Il lavoratore ha diritto ad assentarsi per dei giorni di festività, stabiliti dalla legge. Vediamo la retribuzione nei vari casi: lavoro festivo, le ex-festività soppresse ed i festivi durante la domenica, la CIG e le altre assenze da lavoro.

Le festività nazionali, infrasettimanali e soppresse: guida alla retribuzione.

Il lavoratore subordinato nell’esercizio della propria attività lavorativa deve rispettare un orario di lavoro, che è l’unità di tempo considerata in ciascun giornata di lavoro per commisurare sia la durata della prestazione lavorativa, sia la retribuzione dovuta al lavoratore da parte del datore di lavoro. Durante l’anno, il lavoratore ha diritto a delle sospensioni dal rapporto di lavoro. Oltre al riposo giornaliero, settimanale, alle ferie, al lavoratore spetta la sospensione dal lavoro anche in occasione delle festività nazionali, civili e religiose.

Il lavoratore durante le ricorrenze festive, ha diritto ad astenersi dal lavoro ed a ricevere la retribuzione. Per esigenze aziendali, il lavoratore può essere chiamato dal datore di lavoro a prestare l’attività lavorativa, in tal caso si parla di lavoro festivo, che deve essere retribuito con una retribuzione giornaliera comprensiva di una maggiorazione, stabilita dai  contratti collettivi, i CCNL.

Nell’arco dell’anno sono considerate giornate festive, oltre alle domeniche (riposo settimanale), anche le festività nazionali e infrasettimanali. Esse sono individuate dalla legge o stabilite nel contratto collettivo.

Le festività nazionali e infrasettimanali sono individuate dalla Legge 27 maggio 1949 n. 260, dalla Legge 5 marzo 1977 n. 54 e dal D.P.R. 28 dicembre 195 n. 792. Durante queste giornate al lavoratore spetta l’astensione dal lavoro.

Le festività nazionali sono:

  • 25 aprile (ricorrenza della Liberazione);
  • 1° maggio (festa del lavoro);
  • 2 giugno (fondazione della Repubblica);

Le festività infrasettimanali sono:

  • Primo giorno dell’anno (capodanno, 1 gennaio);
  • Il giorno dell’Epifania (6 gennaio);
  • Il giorno di lunedì dopo Pasqua (c.d. pasquetta);
  • Il giorno dell’Assunzione della Beata Vergine Maria (15 agosto, c.d. ferragosto);
  • Il giorno di Ognissanti (1 novembre);
  • Il giorno dell’Immacolata Concezione (8 dicembre);
  • Il giorno di Santo Stefano (26 dicembre).

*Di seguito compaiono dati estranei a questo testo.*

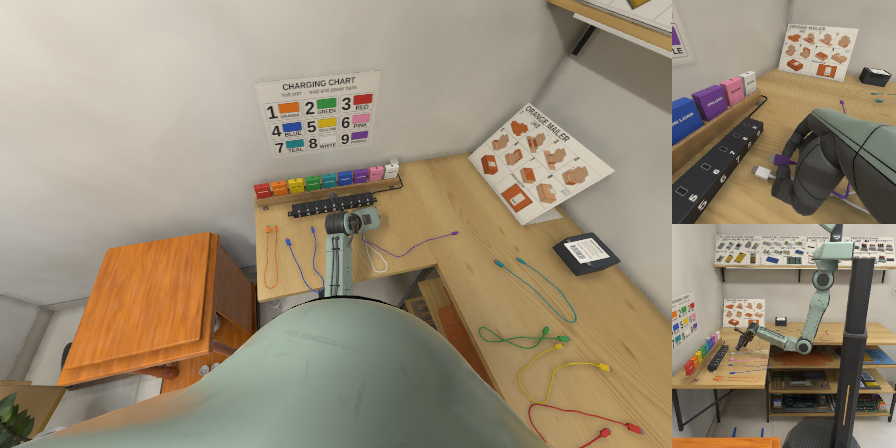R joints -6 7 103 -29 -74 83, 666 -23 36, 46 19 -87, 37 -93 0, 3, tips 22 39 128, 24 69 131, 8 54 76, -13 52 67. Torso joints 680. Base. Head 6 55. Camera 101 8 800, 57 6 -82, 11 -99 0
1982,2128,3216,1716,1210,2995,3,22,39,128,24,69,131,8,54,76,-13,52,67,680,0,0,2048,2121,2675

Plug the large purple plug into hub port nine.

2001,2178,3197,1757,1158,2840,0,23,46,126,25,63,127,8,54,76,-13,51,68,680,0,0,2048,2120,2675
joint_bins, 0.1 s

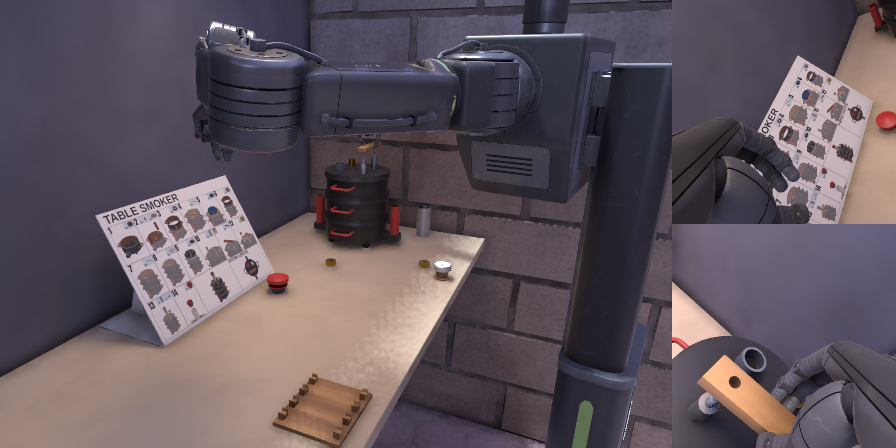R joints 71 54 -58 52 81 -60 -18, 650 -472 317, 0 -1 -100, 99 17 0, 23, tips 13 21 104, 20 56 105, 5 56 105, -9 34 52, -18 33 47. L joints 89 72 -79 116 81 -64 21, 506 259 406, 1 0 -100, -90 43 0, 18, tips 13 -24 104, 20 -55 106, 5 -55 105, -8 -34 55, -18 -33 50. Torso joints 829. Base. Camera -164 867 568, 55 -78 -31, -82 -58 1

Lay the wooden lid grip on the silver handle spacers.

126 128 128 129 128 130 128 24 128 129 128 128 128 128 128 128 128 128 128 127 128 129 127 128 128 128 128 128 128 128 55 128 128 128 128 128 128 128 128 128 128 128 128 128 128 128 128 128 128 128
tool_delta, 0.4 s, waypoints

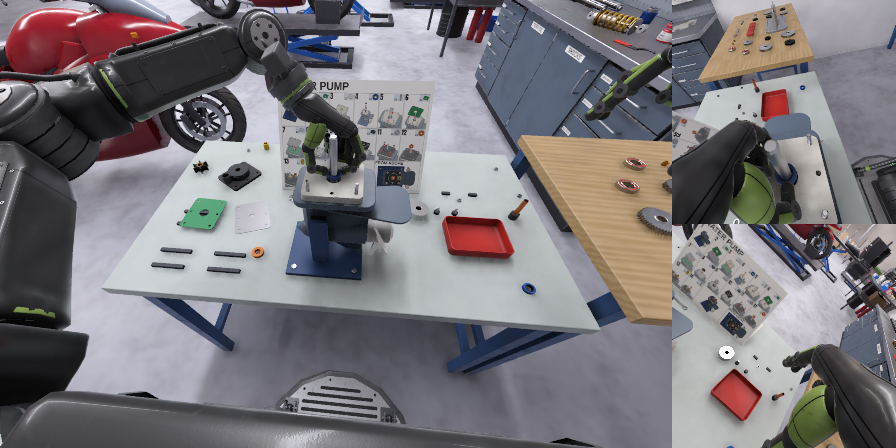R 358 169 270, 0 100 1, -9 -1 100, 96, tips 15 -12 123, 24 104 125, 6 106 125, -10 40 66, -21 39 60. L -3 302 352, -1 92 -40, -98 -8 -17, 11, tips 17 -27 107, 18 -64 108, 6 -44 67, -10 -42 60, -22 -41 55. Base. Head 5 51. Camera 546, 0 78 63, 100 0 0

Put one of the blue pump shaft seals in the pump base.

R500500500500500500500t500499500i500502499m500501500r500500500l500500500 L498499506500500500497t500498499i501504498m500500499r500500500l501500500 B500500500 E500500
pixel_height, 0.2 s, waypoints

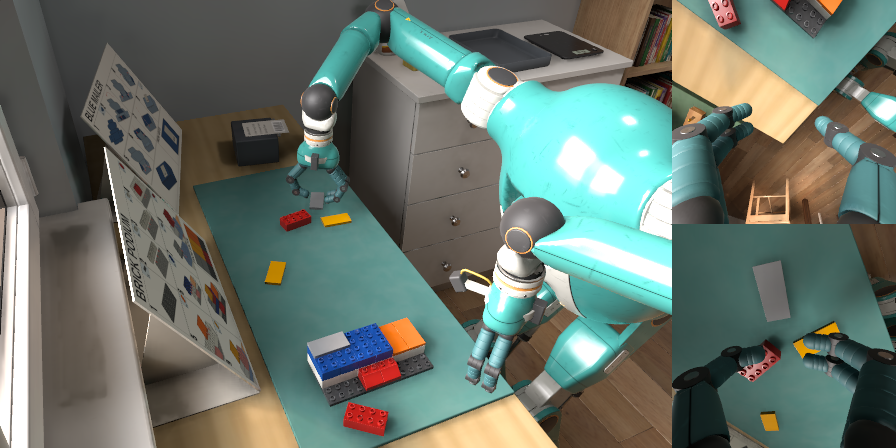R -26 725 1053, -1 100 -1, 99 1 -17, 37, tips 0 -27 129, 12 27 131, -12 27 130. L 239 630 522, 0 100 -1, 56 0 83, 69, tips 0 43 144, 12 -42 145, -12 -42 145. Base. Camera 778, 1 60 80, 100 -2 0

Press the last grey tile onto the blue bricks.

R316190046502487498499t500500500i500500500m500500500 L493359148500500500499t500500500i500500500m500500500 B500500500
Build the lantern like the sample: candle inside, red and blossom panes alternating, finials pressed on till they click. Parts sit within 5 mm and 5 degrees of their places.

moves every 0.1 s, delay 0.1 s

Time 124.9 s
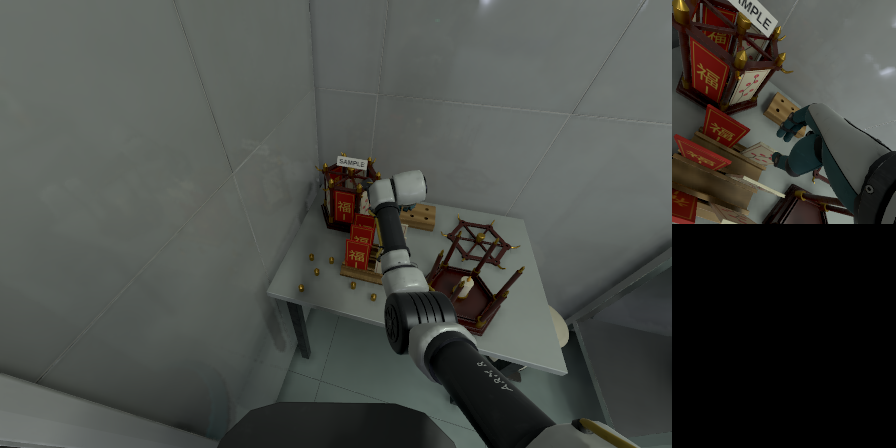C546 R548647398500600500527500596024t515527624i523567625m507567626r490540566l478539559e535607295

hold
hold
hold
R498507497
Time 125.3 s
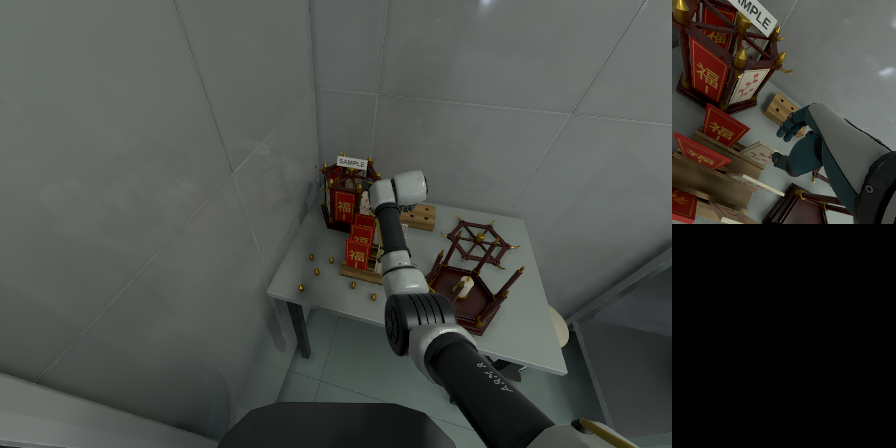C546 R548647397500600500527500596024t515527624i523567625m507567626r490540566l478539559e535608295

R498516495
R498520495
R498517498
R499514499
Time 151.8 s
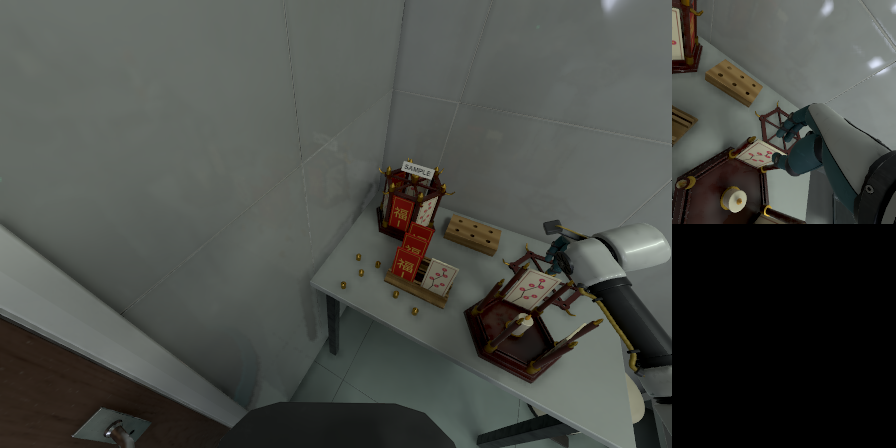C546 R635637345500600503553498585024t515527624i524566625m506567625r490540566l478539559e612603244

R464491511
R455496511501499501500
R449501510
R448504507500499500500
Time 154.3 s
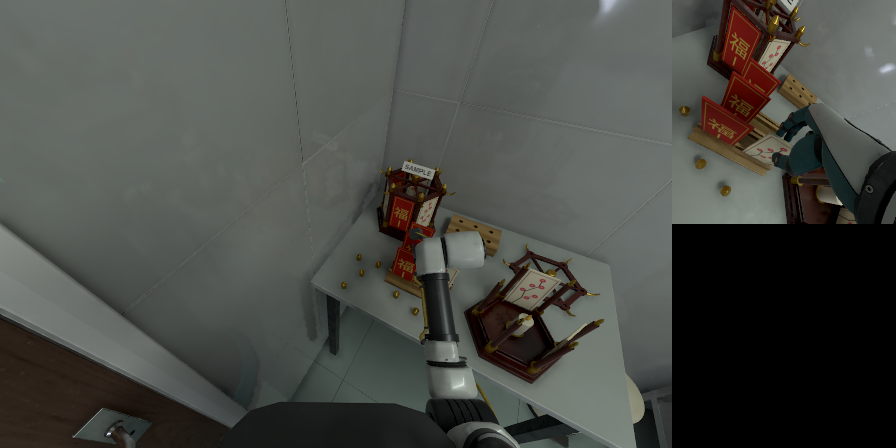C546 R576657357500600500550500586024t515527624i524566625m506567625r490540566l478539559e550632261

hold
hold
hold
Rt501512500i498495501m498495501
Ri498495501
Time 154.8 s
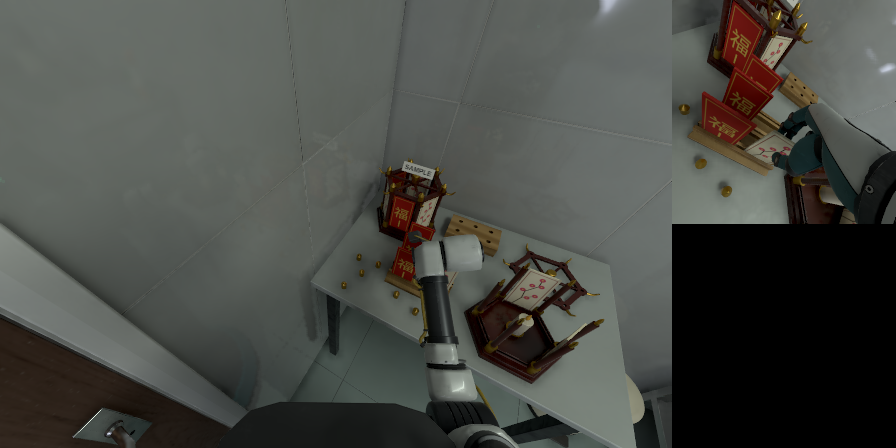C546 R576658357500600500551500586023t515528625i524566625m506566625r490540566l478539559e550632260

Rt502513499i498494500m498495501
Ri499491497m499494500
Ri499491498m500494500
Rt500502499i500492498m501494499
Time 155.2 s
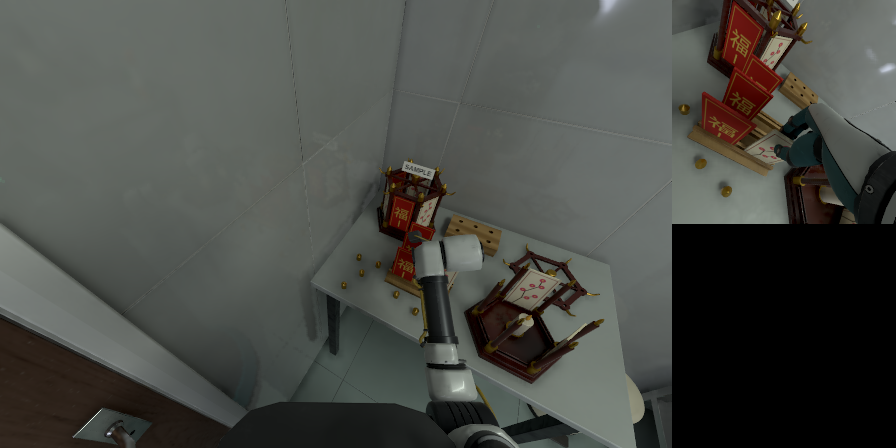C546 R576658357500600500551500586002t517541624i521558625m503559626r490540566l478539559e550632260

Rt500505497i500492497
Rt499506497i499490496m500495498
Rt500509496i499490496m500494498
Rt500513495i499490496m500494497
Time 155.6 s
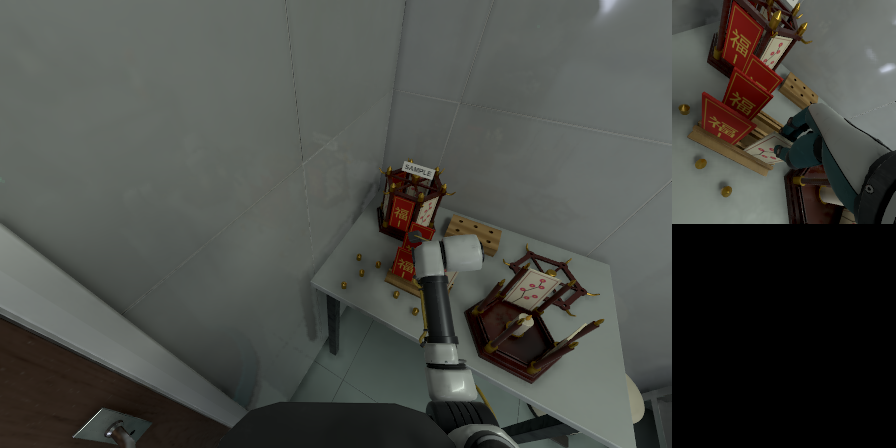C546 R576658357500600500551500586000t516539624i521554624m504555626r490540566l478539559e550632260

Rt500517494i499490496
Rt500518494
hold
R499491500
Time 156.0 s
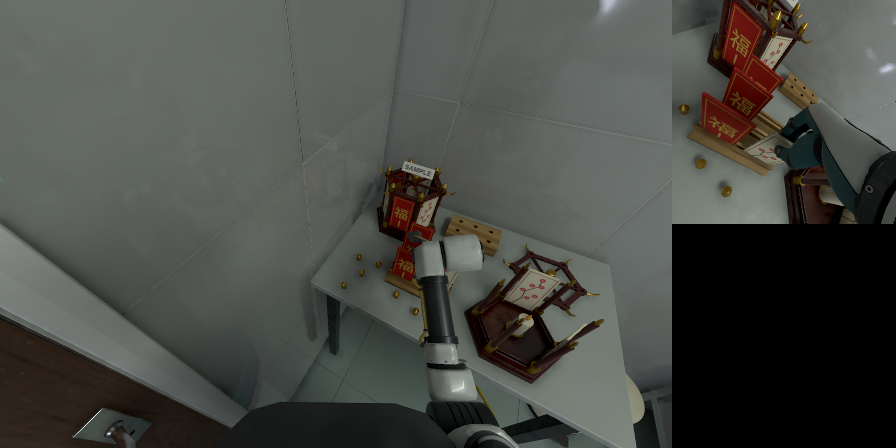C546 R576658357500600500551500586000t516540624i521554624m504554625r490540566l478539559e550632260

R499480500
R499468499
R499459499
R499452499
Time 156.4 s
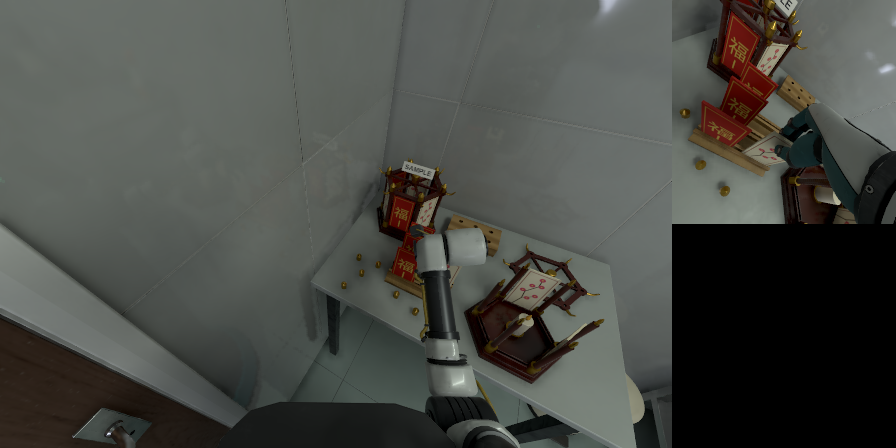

Oltre alle festività nazionali e infrasettimanali, i contratti collettivi considerano come festività anche il giorno del Santo Patrono del comune in cui è ubicata l’unità lavorativa (Es. San Gennaro a Napoli). Per i lavoratori che lavorano nel Comune di Roma, il giorno del Santo Patrono ricorre il 29 giugno (Santi Apostoli Pietro e Paolo). Speciali disposizioni sono previste anche per i lavoratori ebrei.

Festività del 17 marzo. Si tratta di un giorno festivo istituito per i festeggiamenti del 150° anniversario dall’Unità d’Italia e riguarda il solo anno 2011 nel quale sono trasferiti al 17 marzo i trattamenti della festività del 4 novembre, che viene trattata in maniera differente nei vari settori.  In alcuni casi il 4 novembre viene retribuito come una giornata aggiuntiva (o ore aggiuntive retribuite), in altri casi vengono riconosciuti dei permessi retribuiti, mente per i dipendenti di regioni e enti locali dà diritto ad un giorno di ferie in più.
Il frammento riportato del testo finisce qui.